Shraddha is a yogic and Sanskrit word. It may be translated as faith. 

Personally and professionally, I see this faith as a devotion to the practices that connect us to the purest, inner-most part of the Self: the soul. That is to say, the place within us that is beyond mind and body. 

A criticism of religion is that it asks for blind faith. Yoga is not a religion. It is an evidence-based science; a practice of purification. So, it may be said that Shraddhā in yoga is an evidence-based faith. Through these practices - some 5,000 years old - we gather evidence through actions (karmas, Samskaras and kriyas) - which show us that ALL the answers are within. 

Our societal conditioning has us erroneously believing that the answers lay in the external world. This conditioning may have begun some 10,000 years ago when totalitarian agriculture began, i.e., our love affair with control. Some will spend their entire lives living in this veil (Maya), pleading, begging, needing, justifying, wanting, hoping and explaining to the outside world in a futile attempt to connect with Soul. 

Others will find “the” path, which may not necessarily be yoga. But, is one where tools are offered to suture the chasm caused by duality. I do believe that most, if not all, religions began from this place of purity. 

As above, so below: the duality we harbor in our individual self spreads and creates collective duality. So, it can ALSO be said that individual growth in consciousness spreads to collective growth in consciousness. As the yogic scriptures  teach us: as long as there is duality, samadhi* cannot exist.

We are constantly offered a mirror - via the external works - showing us where our individual self is at on the path. Some of us see our own duality reflected as we use politics, religions, etc., to polarize into one “team” or the other. These are called attachments (ragas) in yoga. They keep us separated from our individual pain but they also keep us separated from love and ultimate connection: oneness.
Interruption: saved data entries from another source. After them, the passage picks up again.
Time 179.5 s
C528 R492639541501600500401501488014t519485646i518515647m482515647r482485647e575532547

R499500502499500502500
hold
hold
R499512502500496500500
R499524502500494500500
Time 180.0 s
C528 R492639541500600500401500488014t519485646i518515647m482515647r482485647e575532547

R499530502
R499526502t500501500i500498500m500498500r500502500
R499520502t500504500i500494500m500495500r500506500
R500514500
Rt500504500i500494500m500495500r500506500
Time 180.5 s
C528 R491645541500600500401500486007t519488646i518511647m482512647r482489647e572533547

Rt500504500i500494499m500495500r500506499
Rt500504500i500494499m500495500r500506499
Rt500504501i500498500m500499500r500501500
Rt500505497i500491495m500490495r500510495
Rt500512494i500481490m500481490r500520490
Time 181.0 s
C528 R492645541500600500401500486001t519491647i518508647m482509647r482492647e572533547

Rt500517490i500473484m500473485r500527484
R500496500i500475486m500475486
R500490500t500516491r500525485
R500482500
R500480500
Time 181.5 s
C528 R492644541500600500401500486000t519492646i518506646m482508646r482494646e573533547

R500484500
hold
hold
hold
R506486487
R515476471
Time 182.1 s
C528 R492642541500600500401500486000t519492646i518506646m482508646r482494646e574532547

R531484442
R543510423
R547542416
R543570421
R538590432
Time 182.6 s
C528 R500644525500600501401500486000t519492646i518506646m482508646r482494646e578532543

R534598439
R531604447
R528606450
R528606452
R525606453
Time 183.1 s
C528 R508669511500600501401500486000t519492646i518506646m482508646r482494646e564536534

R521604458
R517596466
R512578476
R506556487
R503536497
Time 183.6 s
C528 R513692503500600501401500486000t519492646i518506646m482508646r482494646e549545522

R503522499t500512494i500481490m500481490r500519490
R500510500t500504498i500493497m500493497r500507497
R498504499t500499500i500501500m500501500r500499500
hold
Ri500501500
From a psychological perspective, this polarizing is a “splitting” away from the core of who we are. It can lead to full-on psychosis where we create our own states of reality (a way of living away from the pain). At this extreme level of duality, we are neither living in the abode of our heart nor among the outside world - we feel lost, misunderstood, alienated and marooned - there is simply no where to turn for peace. The pleading here, may change form into a rage against the machine, whereby one is - in a misdirected way - literally screaming at others.

Indeed, yoga warns us that pleading for the duality to cease can become its own form of an attachment and/or addiction. For example, calling out how crazy supporters of politics are; blaming people for being apathetic and ignorant. From a quantum physics perspective, this is only adding to the energy of the duality of which you are pleading to stop; it is increasing the consciousness around said craziness. We are in essence, criticizing the criticizers. 

Western appropriation of yoga has us believing it an external practice of love, light, beads and elephants. These are byproducts of purifying the Self by means of burning (tapas) through the illusions (mayas) and it’s cousins, personas. To turn all that is reflected from the external world back to the Self is by no means an easy path. It truly is one of ultimate self-responsibility, and so it is not for everyone. I feel very strongly - especially now - that paths which offer tools and practices that traverse the inner landscape are critical. For those who choose to endeavor there, Shraddhā is the vehicle that keeps one keeping on. 

*A state of mind free from karmic impressions (samaskaras).